Sie wurde am 11. September 1936 von der Gestapo verhaftet. Vom Amtsgerichtsgefängnis Güstrow kam sie nach vier Tagen in die Strafanstalt Alt-Strelitz. Am 20. Februar 1937 wurde sie in Güstrow vom Sondergericht Schwerin zu neun Monaten Gefängnis verurteilt. Neben dem Besitz und der Verbreitung illegaler Schriften der Zeugen Jehovas war ihr auch das Spenden für die „Gute-Hoffnung-Kasse“ zur Last gelegt worden. Nach Haftverbüßung kam sie in „Schutzhaft“ und wurde am 24. Juni 1937 in das KZ Moringen überstellt. Von dort kam sie Mitte Dezember 1937 in das KZ Lichtenburg und nach dessen Auflösung am 17. Mai 1939 in das KZ Ravensbrück. Dort wurde sie im April 1945 befreit.

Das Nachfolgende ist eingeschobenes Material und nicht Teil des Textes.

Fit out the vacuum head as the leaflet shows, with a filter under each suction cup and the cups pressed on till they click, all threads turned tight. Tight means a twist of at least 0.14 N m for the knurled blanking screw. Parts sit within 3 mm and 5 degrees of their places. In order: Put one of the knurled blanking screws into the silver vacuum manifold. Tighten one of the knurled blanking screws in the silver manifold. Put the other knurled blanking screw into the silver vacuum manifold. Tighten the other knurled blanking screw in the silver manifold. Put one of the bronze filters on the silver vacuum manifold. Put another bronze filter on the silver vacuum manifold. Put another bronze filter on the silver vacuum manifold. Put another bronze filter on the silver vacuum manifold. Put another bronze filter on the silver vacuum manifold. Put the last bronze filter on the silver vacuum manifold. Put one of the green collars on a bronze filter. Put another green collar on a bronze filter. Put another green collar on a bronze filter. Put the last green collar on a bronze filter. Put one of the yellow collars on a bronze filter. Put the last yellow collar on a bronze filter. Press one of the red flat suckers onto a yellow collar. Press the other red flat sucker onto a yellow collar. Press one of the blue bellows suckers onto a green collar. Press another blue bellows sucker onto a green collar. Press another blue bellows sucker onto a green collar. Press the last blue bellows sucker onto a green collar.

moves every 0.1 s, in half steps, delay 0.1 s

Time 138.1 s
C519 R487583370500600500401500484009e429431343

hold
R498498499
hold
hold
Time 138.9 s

(Bersch: Protestaktion, S. 10; Projektgruppe Kriegsgräber: Jehovas Zeugen, S. 100–103.)
Widerstand und Verfolgung im Kommunismus
Nach 1945 fanden in der Wohnung von Erna Mauch regelmäßig Zusammenkunft der Zeugen Jehovas statt. Am 25. August 1950 wurde ihr der Status als VdN aufgrund ihrer Religionszugehörigkeit und der Nichtteilnahme an politischen Aktivitäten wieder aberkannt. (Projektgruppe Kriegsgräber: Jehovas Zeugen, S. 100–103.)